To do this, I’m going to create a cluster that has a single server with a really high capacity, turn the server on, and observe the traffic amounts. You can also probably use math to figure this out, but this is harder to mess up.

# Proposed parameters
MAX_NUM_SERVERS = 20
SERVER_CAPACITY = 10
MAX_REQUESTS_PER_TIMESTEP = 30
# how many timesteps back the agent can see
FRAME_STACK_SIZE = 8
NUM_PROCESSES = 8

    
def get_total_requests_active_over_single_run():
    # ignoring the clusters' proposed parameters for this test
    cluster = Cluster(max_num_servers=1, server_capacity=10000000)
    request_generator = RequestGenerator(MAX_REQUESTS_PER_TIMESTEP)
    feature_extractor = FeatureExtractor(cluster, MAX_REQUESTS_PER_TIMESTEP)
    reward_fn = lambda x, y, z: 0

    env = AutoScalingEnv(cluster, request_generator, feature_extractor, reward_fn)
    env = DummyVecEnv([lambda: env])
    env.reset()
    
    total_requests_active = []
    _, _, dones, infos = env.step([ACTION_ADD_SERVER])
    done, info = dones[0], infos[0]
    total_requests_active.append(info['total_requests_active'])
    
    while not done:
        _, _, dones, infos = env.step([ACTION_DO_NOTHING])
        done, info = dones[0], infos[0]
        total_requests_active.append(info['total_requests_active'])
    
    return total_requests_active

plt.xlabel('time')
plt.ylabel('total active requests')
plt.title('Total requests active in our cluster')
plt.plot(get_total_requests_active_over_single_run())

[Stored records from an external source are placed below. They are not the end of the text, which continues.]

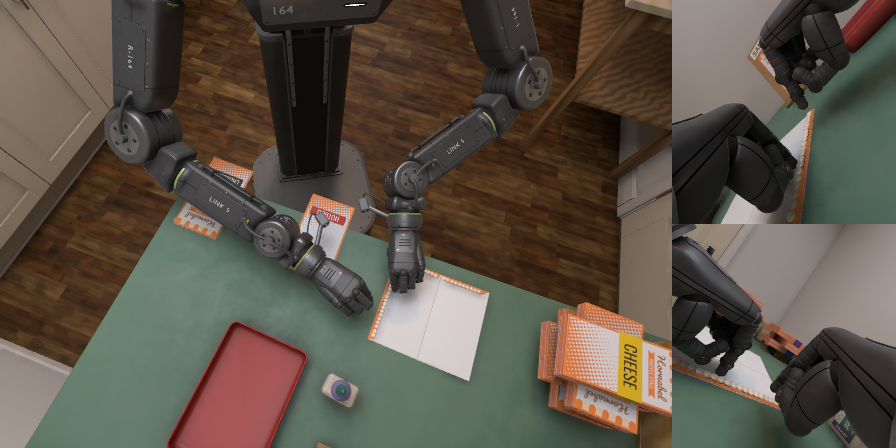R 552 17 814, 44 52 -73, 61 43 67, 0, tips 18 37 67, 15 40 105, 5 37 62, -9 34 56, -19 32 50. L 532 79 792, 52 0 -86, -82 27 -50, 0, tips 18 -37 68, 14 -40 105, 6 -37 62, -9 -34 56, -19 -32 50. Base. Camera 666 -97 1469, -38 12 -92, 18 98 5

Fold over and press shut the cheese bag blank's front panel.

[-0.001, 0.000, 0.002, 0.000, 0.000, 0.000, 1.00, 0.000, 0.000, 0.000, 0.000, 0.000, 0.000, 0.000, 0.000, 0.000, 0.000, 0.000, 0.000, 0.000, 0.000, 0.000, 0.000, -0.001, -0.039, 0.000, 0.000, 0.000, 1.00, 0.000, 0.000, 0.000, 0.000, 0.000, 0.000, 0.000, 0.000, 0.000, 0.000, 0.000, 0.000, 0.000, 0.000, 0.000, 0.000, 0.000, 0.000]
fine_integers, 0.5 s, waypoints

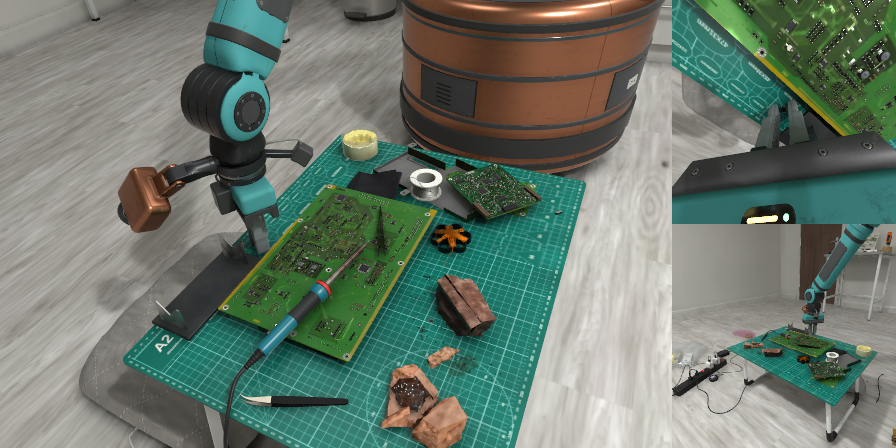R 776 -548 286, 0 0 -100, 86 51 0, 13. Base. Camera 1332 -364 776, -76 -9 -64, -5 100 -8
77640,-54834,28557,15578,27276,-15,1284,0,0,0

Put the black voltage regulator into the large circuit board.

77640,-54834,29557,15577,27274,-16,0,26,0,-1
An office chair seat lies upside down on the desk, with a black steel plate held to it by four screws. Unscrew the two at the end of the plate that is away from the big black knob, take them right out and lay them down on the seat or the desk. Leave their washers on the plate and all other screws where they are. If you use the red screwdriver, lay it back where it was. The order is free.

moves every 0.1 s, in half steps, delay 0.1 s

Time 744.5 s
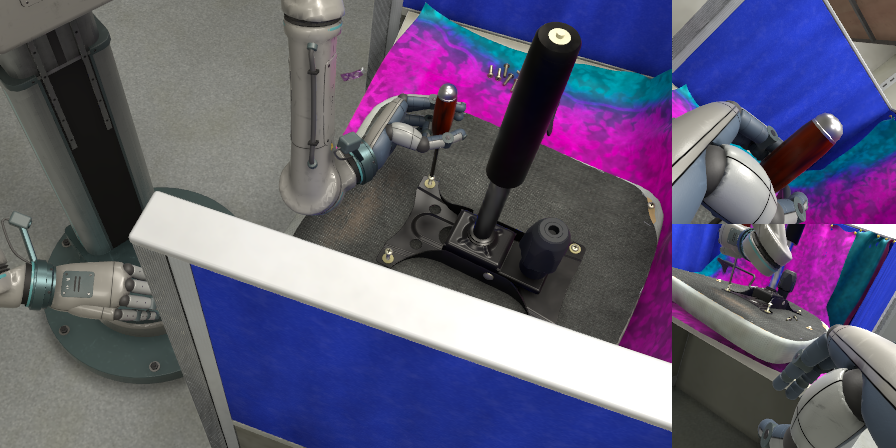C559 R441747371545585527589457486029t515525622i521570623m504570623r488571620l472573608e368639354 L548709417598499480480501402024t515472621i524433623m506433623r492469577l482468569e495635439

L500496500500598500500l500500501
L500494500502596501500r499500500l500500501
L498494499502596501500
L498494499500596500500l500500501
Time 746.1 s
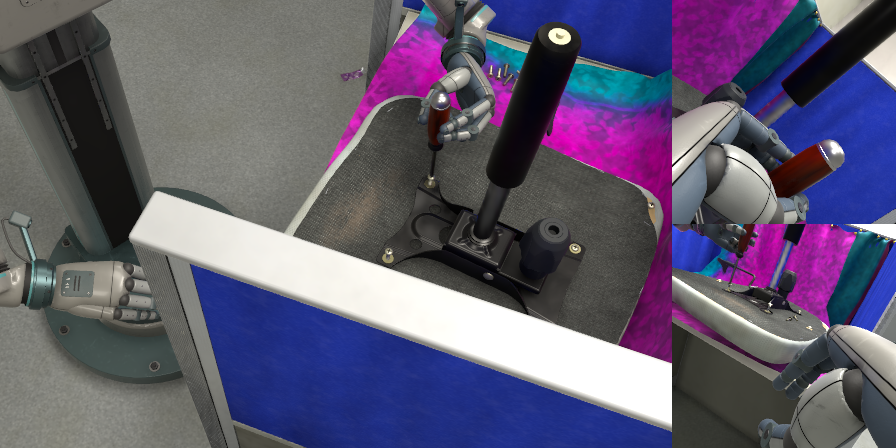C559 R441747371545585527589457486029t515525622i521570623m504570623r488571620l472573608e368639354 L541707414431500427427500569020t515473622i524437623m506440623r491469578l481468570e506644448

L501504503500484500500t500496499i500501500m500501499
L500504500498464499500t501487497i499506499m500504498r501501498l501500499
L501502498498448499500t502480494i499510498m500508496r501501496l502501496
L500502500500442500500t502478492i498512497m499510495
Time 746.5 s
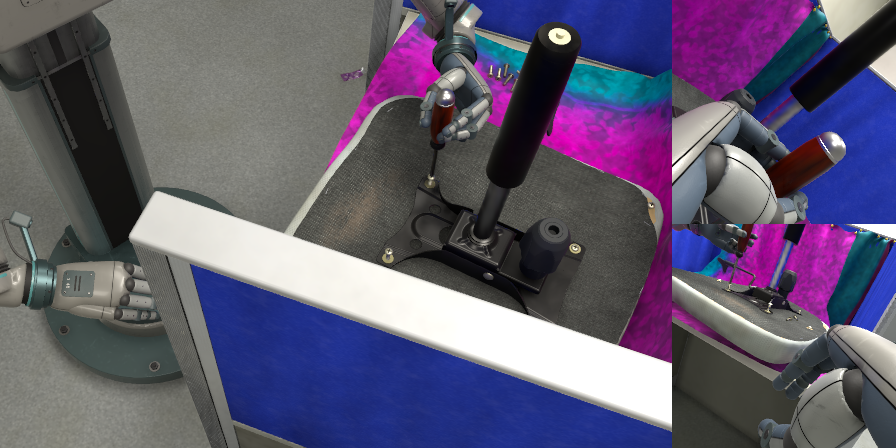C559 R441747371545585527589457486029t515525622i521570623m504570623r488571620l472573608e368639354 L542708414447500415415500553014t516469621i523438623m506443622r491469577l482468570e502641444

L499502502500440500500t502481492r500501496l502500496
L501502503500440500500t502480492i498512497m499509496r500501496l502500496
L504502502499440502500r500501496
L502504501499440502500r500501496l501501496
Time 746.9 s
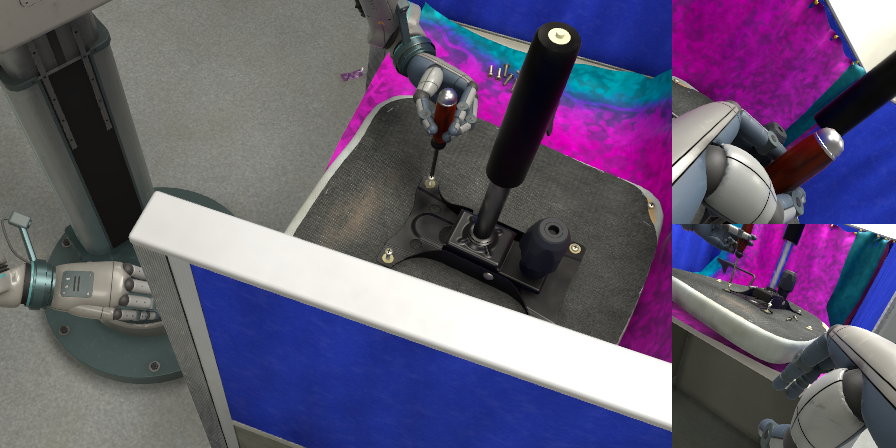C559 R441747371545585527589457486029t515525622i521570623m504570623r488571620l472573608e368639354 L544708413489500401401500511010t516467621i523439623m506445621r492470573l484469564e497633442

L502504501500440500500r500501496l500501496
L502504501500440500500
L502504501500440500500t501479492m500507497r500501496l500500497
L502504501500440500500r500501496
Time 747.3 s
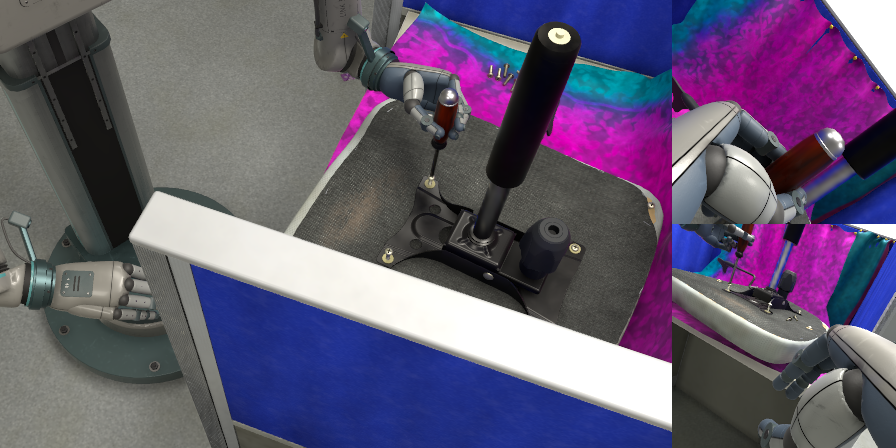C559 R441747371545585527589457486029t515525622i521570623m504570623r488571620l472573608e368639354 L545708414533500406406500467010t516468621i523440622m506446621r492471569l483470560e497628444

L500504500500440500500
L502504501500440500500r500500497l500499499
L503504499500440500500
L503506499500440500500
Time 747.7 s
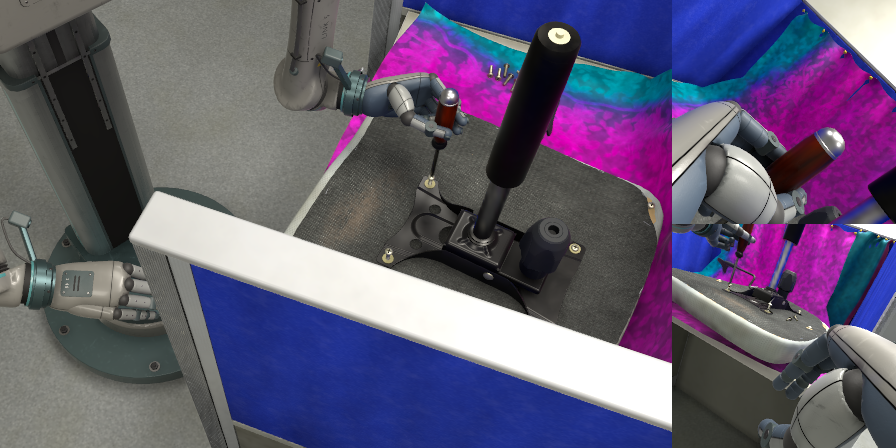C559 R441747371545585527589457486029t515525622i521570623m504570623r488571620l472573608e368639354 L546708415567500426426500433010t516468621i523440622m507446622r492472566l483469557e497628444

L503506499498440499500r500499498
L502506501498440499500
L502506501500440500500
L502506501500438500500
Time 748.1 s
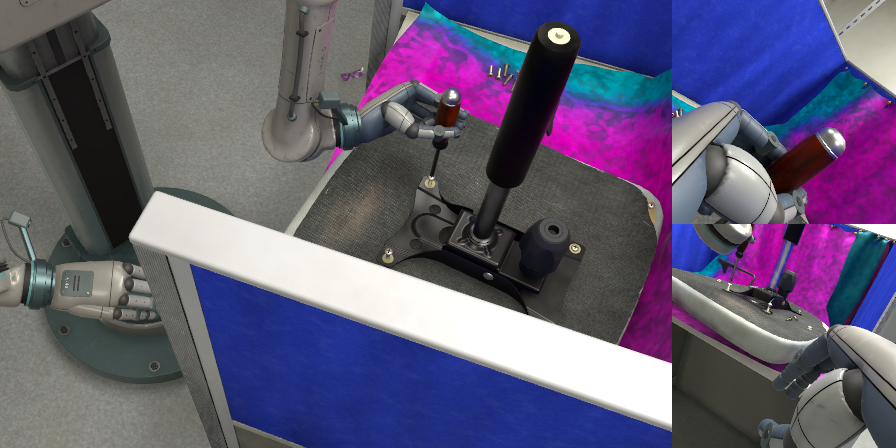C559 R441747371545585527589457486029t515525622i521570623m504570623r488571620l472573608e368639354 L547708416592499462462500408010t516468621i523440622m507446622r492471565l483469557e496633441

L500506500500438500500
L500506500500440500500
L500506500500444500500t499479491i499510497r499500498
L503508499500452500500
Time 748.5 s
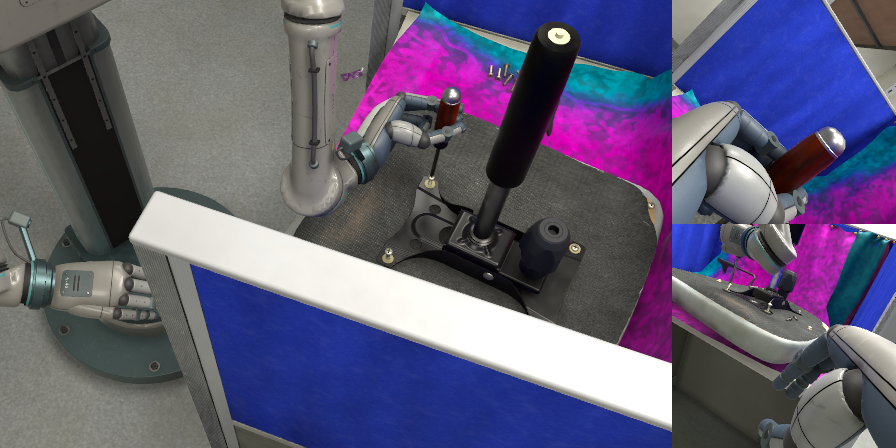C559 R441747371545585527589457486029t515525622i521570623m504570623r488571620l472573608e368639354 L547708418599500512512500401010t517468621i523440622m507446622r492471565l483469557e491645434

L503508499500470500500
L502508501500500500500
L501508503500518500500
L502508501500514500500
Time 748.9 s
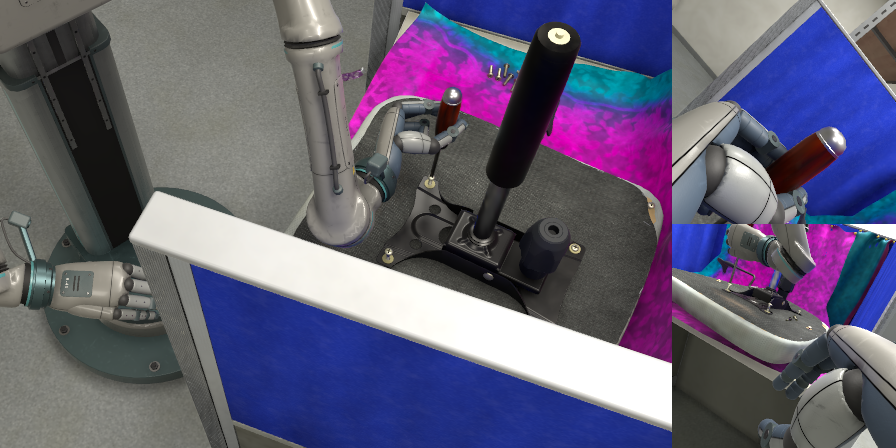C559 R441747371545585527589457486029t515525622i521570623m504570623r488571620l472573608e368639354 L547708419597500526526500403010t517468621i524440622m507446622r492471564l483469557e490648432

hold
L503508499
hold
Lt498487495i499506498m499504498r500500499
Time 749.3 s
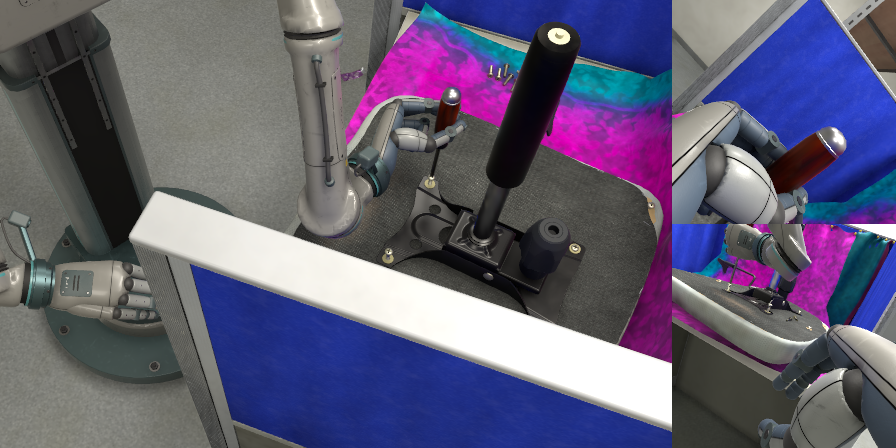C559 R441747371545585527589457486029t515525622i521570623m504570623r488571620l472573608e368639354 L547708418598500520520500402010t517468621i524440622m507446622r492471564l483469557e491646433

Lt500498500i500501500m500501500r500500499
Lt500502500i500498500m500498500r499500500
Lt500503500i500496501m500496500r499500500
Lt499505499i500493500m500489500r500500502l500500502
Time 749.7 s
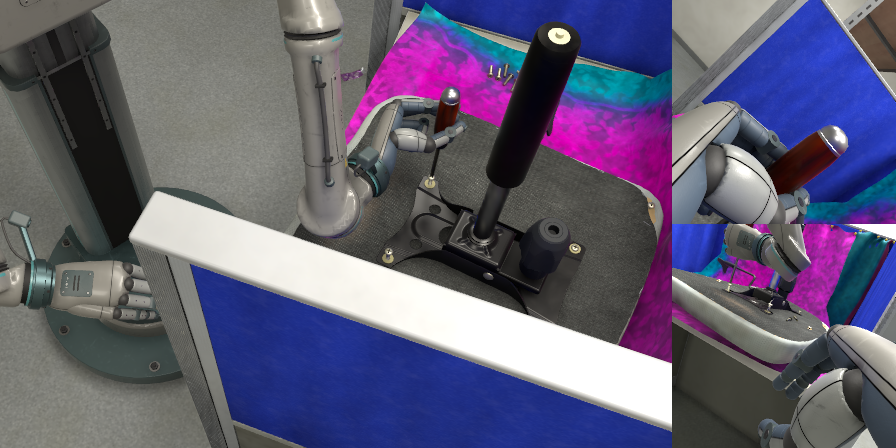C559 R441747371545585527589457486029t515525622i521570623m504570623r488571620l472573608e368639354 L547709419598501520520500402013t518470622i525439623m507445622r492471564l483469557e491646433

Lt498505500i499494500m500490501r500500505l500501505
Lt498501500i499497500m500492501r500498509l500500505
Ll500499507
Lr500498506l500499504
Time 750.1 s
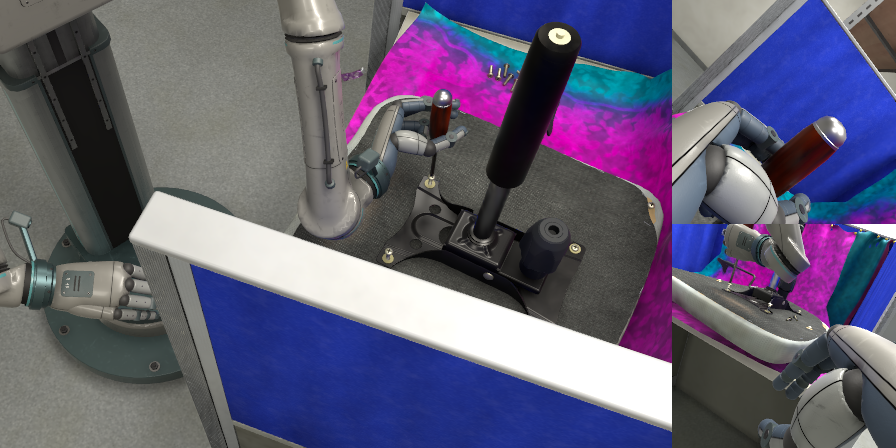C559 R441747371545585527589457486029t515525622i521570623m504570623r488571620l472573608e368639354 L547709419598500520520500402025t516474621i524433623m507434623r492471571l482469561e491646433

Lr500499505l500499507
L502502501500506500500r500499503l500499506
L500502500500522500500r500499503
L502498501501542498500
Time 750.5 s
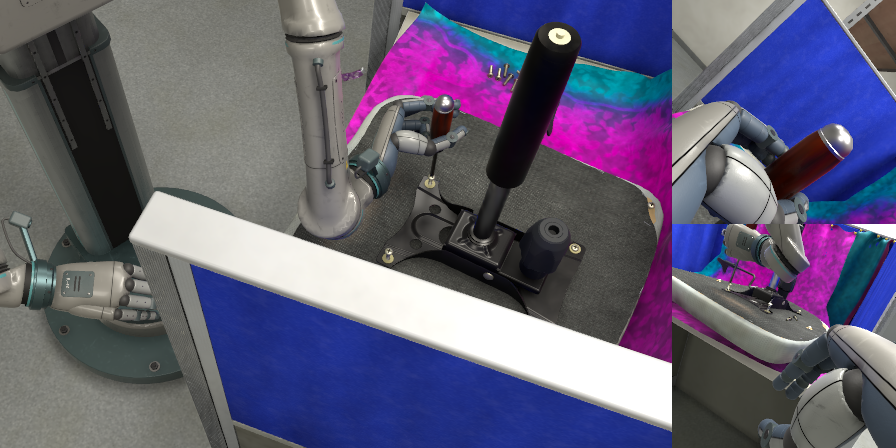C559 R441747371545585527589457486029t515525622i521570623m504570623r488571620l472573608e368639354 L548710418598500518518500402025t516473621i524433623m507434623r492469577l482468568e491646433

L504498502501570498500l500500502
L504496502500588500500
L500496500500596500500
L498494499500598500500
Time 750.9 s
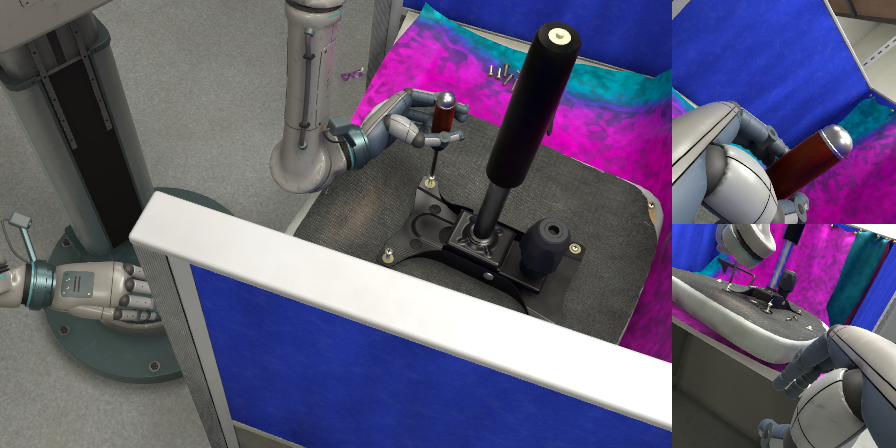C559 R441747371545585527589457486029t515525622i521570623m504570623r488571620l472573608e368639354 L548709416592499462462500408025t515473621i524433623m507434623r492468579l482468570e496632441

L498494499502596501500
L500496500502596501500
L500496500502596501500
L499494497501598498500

With those parameters, our cluster gets up to just above 80 requests being processed by the system at peak traffic, and just below 20 during the lowest points. With a server capacity of 10, our 20 server maximum is way more than we will ever need. We expect that our best agents will scale the number of servers between 3 and 9. Because this is a random process, you can also run this multiple times and average them together to get a better sample.

Now that we know what to expect, it’s time to pick our reward function.

Choosing a reward function

As usual, we’ll start with something simple. We know that we don’t like errors, so let’s punish the agent with a negative reward for each error.

def reward_fn(errors, last_errors, cluster):
    return (last_errors - errors) / MAX_REQUESTS_PER_TIMESTEP

We also normalize the reward so it’s between -1 and 0. Before you run this (or scroll down), think about what you would do in your agents’ shoes. Put on your best lawyer hat (or whatever profession you think is good at finding loopholes).

env = make_multi_process_env(reward_fn = reward_fn)

model = PPO2(MlpPolicy, env, verbose=0)
model.learn(total_timesteps=1000000)
display_strategy(make_single_env(reward_fn, wrap=True))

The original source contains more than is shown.